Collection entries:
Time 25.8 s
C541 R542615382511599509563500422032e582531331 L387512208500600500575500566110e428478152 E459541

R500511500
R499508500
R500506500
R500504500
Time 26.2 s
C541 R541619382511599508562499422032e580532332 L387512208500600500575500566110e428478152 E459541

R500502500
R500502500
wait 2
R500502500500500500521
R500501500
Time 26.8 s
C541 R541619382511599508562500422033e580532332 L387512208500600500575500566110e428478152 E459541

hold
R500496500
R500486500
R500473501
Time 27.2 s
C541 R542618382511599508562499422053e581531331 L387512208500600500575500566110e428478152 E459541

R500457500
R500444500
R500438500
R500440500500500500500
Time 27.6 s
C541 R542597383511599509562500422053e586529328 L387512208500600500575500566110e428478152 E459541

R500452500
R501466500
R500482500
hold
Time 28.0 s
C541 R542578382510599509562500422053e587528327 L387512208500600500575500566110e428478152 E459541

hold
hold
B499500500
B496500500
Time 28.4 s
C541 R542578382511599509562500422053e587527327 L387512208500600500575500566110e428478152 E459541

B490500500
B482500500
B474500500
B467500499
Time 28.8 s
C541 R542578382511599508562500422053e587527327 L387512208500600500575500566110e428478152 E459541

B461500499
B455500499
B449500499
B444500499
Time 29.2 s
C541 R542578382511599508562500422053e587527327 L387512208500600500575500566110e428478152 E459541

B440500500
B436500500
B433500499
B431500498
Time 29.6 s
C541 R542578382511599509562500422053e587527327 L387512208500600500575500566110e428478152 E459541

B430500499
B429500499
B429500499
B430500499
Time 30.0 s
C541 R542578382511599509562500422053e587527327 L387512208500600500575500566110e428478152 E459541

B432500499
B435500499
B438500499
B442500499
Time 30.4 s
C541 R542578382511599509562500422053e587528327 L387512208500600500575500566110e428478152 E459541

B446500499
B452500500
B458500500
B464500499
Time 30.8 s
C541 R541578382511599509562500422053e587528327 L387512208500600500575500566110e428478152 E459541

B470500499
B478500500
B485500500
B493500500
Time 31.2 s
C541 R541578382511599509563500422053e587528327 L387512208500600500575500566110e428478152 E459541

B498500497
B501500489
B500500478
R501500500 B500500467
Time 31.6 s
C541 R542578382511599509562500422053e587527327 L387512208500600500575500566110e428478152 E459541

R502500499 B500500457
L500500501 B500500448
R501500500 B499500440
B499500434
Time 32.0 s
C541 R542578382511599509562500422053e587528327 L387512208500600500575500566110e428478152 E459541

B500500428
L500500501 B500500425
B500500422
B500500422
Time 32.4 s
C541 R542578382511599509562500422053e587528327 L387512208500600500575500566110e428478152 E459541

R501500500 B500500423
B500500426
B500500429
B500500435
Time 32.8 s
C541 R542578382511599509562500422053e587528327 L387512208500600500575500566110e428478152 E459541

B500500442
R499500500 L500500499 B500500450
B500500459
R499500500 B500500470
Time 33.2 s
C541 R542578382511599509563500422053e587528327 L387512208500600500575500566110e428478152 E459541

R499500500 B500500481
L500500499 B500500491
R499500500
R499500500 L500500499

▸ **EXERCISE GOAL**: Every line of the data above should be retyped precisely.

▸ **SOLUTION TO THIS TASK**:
Time 25.8 s
C541 R542615382511599509563500422032e582531331 L387512208500600500575500566110e428478152 E459541

R500511500
R499508500
R500506500
R500504500
Time 26.2 s
C541 R541619382511599508562499422032e580532332 L387512208500600500575500566110e428478152 E459541

R500502500
R500502500
wait 2
R500502500500500500521
R500501500
Time 26.8 s
C541 R541619382511599508562500422033e580532332 L387512208500600500575500566110e428478152 E459541

hold
R500496500
R500486500
R500473501
Time 27.2 s
C541 R542618382511599508562499422053e581531331 L387512208500600500575500566110e428478152 E459541

R500457500
R500444500
R500438500
R500440500500500500500
Time 27.6 s
C541 R542597383511599509562500422053e586529328 L387512208500600500575500566110e428478152 E459541

R500452500
R501466500
R500482500
hold
Time 28.0 s
C541 R542578382510599509562500422053e587528327 L387512208500600500575500566110e428478152 E459541

hold
hold
B499500500
B496500500
Time 28.4 s
C541 R542578382511599509562500422053e587527327 L387512208500600500575500566110e428478152 E459541

B490500500
B482500500
B474500500
B467500499
Time 28.8 s
C541 R542578382511599508562500422053e587527327 L387512208500600500575500566110e428478152 E459541

B461500499
B455500499
B449500499
B444500499
Time 29.2 s
C541 R542578382511599508562500422053e587527327 L387512208500600500575500566110e428478152 E459541

B440500500
B436500500
B433500499
B431500498
Time 29.6 s
C541 R542578382511599509562500422053e587527327 L387512208500600500575500566110e428478152 E459541

B430500499
B429500499
B429500499
B430500499
Time 30.0 s
C541 R542578382511599509562500422053e587527327 L387512208500600500575500566110e428478152 E459541

B432500499
B435500499
B438500499
B442500499
Time 30.4 s
C541 R542578382511599509562500422053e587528327 L387512208500600500575500566110e428478152 E459541

B446500499
B452500500
B458500500
B464500499
Time 30.8 s
C541 R541578382511599509562500422053e587528327 L387512208500600500575500566110e428478152 E459541

B470500499
B478500500
B485500500
B493500500
Time 31.2 s
C541 R541578382511599509563500422053e587528327 L387512208500600500575500566110e428478152 E459541

B498500497
B501500489
B500500478
R501500500 B500500467
Time 31.6 s
C541 R542578382511599509562500422053e587527327 L387512208500600500575500566110e428478152 E459541

R502500499 B500500457
L500500501 B500500448
R501500500 B499500440
B499500434
Time 32.0 s
C541 R542578382511599509562500422053e587528327 L387512208500600500575500566110e428478152 E459541

B500500428
L500500501 B500500425
B500500422
B500500422
Time 32.4 s
C541 R542578382511599509562500422053e587528327 L387512208500600500575500566110e428478152 E459541

R501500500 B500500423
B500500426
B500500429
B500500435
Time 32.8 s
C541 R542578382511599509562500422053e587528327 L387512208500600500575500566110e428478152 E459541

B500500442
R499500500 L500500499 B500500450
B500500459
R499500500 B500500470
Time 33.2 s
C541 R542578382511599509563500422053e587528327 L387512208500600500575500566110e428478152 E459541

R499500500 B500500481
L500500499 B500500491
R499500500
R499500500 L500500499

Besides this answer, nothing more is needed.